TIP SIX - SANITATION EXPERT
There should be hand sanitizer near your patient's room door. Use it. There are germs are over you, your hands, your clothes, the elevator buttons you pushed to walk in the room, the handle on the door you opened to walk in. Likely that guy from Oprah could do the cotton swab test on you and you'd be rife with feces. You are one big nasty germ and the patient is the Iran Hostage to your Typhoid Mary.
TIP SEVEN - SHIRLEY TEMPLE AUDITIONS ARE NOT BEING HELD IN THE HALL
Keep your kids with you. The kitchen isn't a field trip, the halls aren't a track meet, and the cavernous hallways are not for your little darlings dulcet tones. No matter how cute your kid is, some other patient already hates him.
TIP EIGHT - GIFT BAGS ARE NOT GRAB BAGS subtitled HOSPITAL ROOMS ARENT RUMMAGE SALES
Try not to rifle through the patients things. Things in the patient’s room belong to them, and just because limited space necessitates that those items are on display, it doesn’t mean they are for your consumption or your perusal. Get well cards, gift bags, closets, bathrooms and bedside drawers are off limits. And lord knows, you're hungry right? Ask before you eat their snacks.
TIP NINE – THIS ISN’T A POPULARITY CONTEST
Does it really matter to you who else has come up to visit? Ask yourself why.
TIP TEN – ENQUIRING MINDS WANT TO KNOW
If you normally demonstrate your care by expressing an interest through a series of questions, never is this a more inappropriate time.

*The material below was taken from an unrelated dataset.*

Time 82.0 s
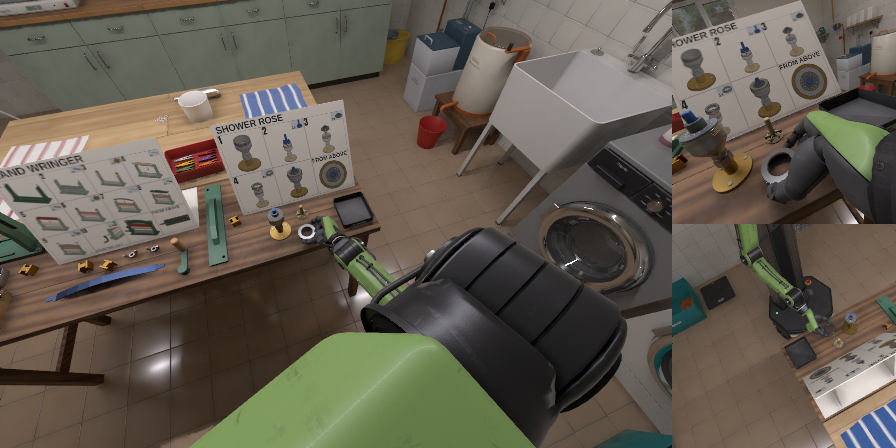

Questions such as “What did the Dr say” or “Do they (the ubiquitous “they”) know why this happened?” Inevitably, these questions lead to one of two scenarios:
1. the patient is forced to relive his or her appointments, medical history, prognosis and feelings about said prognosis to satisfy your curiosity (I’m fairly certain the patient already is aware of all this information so the sole purpose of repeating it is because you either nosy, or too lazy to look it up on the internet)

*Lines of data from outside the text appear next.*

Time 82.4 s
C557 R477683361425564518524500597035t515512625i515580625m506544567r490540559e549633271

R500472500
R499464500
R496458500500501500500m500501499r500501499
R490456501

2. the patient is forced to listen to your subsequent platitudes as to “gods will”, “everything will work out” and “everything happens for a reason” or some derivative there of
And finally, the answer to “Do they know why this happened?”

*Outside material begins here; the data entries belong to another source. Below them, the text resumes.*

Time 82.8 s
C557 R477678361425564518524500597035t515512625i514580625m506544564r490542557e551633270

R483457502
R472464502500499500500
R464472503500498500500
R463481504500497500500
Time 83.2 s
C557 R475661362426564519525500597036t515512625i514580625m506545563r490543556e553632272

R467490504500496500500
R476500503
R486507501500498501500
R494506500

Yes. They do. It’s because the patient is a bad person.
TIP ELEVEN – WWYD
The patient will not likely care What You Would Do. Try to avoid dispensing advice that begins with “If I were in your situation…”. While it’s highly unlikely that you are going to be in the same exact situation, it is fairly likely that your life experiences, personality, and general attitude are going to be dramatically different. The patient will not find your speculating interesting but will instead likely offer to trade spaces to give you the opportunity to display your poise and control over the situation.
And finally (and my personal favorite)
TIP TWELVE – BORED GAMES
The patient will be sorry to hear in any variation how bored you’d be if it were you. The patient wants to assume that you are bright. If you choose to profess the fact that you are neither self-aware enough nor self-entertaining enough to occupy your own mind, the patient is not likely to find you very interesting either. hances are, if the patient is in the hospital for any length of time, it’s fairly serious. And “being bored” is the furthest thing from their mind.